Baker McKenzie’s Canadian international trade and customs team is publishing a series of articles reviewing 2023 trade and customs compliance developments and looking ahead to 2024’s burgeoning issues. This article focuses on Canada’s customs regime.

There were significant updates to the customs landscape in 2023 as the Canada Border Service’s Agency (CBSA) moved to introduce the next stage of the CBSA Assessment and Revenue Management (CARM) program, proposed significant amendments to the Valuation For Duty Regulations, and indicated to importers to expect enforcement of Canada’s prohibition on the importation of goods mined or manufactured with forced labour.

In 2024, importers should brace themselves for continuing regulatory changes, and the associated compliance costs accompanying those changes. CARM Release 2 presents the most significant procedural change to the Canadian customs process in recent memory and all importers will be impacted by this change. We expect that the transition period to CARM will have a learning curve and may not be error-free. The Government of Canada also recently announced new reporting requirements for steel imports and importers may experience detained imports on the suspicion of being manufactured with forced or child labour. Finally, the CBSA has yet to provide revisions to its proposed amendments to the Valuation For Duty Regulations, or to signal whether these amendments will come into forced as drafted. While the CBSA’s attention is currently focused on CARM Release 2, we expect that the CBSA will provide further guidance on their intentions in the latter half of the year.

This article focuses on:

  • CARM Release 2;
  • The CBSA’s updated verification priorities;
  • Proposed amendments to the Valuation For Duty Regulations;
  • New country of melt and pour reporting requirements for steel imports; and
  • 2023 customs case law developments.

We write about Canada’s forced labour developments in a companion article, which will be released on Baker McKenzie’s Import and Trade Remedies blog shortly.

CARM Release 2

The purpose of CARM is to modernize the collection of duties and taxes for goods imported into Canada. CARM Release 1 was launched in May 2021 and  importers, brokers and trade consultants are currently able to register/activate their RM program account on the CARM Client Portal (CCP), delegate CCP access to employees and third parties, view their transactions and statement of accounts, request and track a ruling from the CBSA, and pay invoices with new electronic payment options.

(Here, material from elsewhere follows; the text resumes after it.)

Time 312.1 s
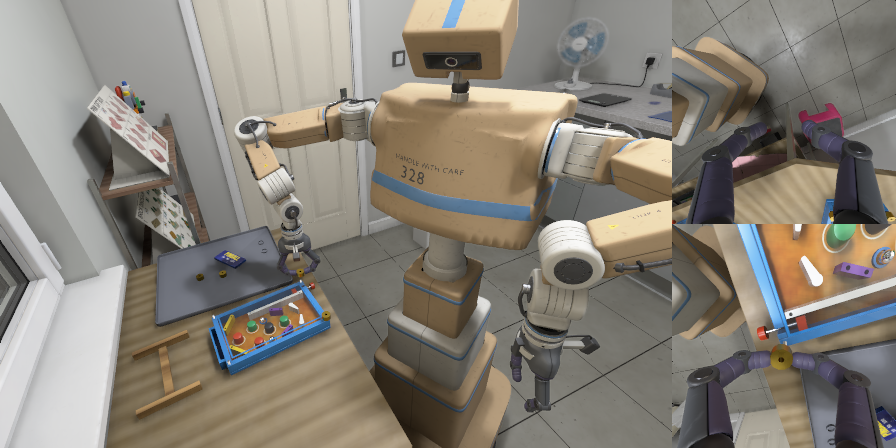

All importers (Customs Self-Assessment (CSA) importers and non-resident importers, included) should ensure that:

  • They are registered/have activated their RM program accounts on the CCP;
  • They have selected their “business account manager(s)” (BAM) and delegated access to the required employees responsible for customs clearance and payment of duties and taxes to the CBSA;
  • They have provided their customs brokers with access to their CARM account (where necessary); and
  • They have familiarized themselves with the current functionally of the CCP, including how to submit payments to the CBSA.

If you import goods into Canada and you have yet to register and activate an account on CARM, you should do so immediately to prevent business interruptions. As of May 13, 2024, all commercial goods will be accounted for and reported through CARM.  The CBSA FAQs on CARM are available here. The CBSA guidance documents on CARM are available here and instructional videos are available here.

The long awaited launch of CARM Release 2 was pushed back from October 2023 to May 13, 2024. CARM Release 2 is intended to expand the features of the CCP by allowing users to:

  • Submit, correct and adjust an electronic commercial accounting declaration (CAD) that will replace the current customs coding Form B3 and request for adjustment Form B2;
  • Post and monitor security to participate in the Release Prior to Payment (RPP) program as importers will no longer be able to rely on their customs’ brokers bond to participate in the RPP program;
  • Register for a Business Number and enrol in various CBSA commercial programs; and
  • Electronically manage appeals and compliance actions.

CARM Release 2 will also introduce harmonized billing cycles. The Statement of Accounts (SOA) will be generated on the 25th of each month and generally the payment due date will be 10 weekdays after the 17th of the following month.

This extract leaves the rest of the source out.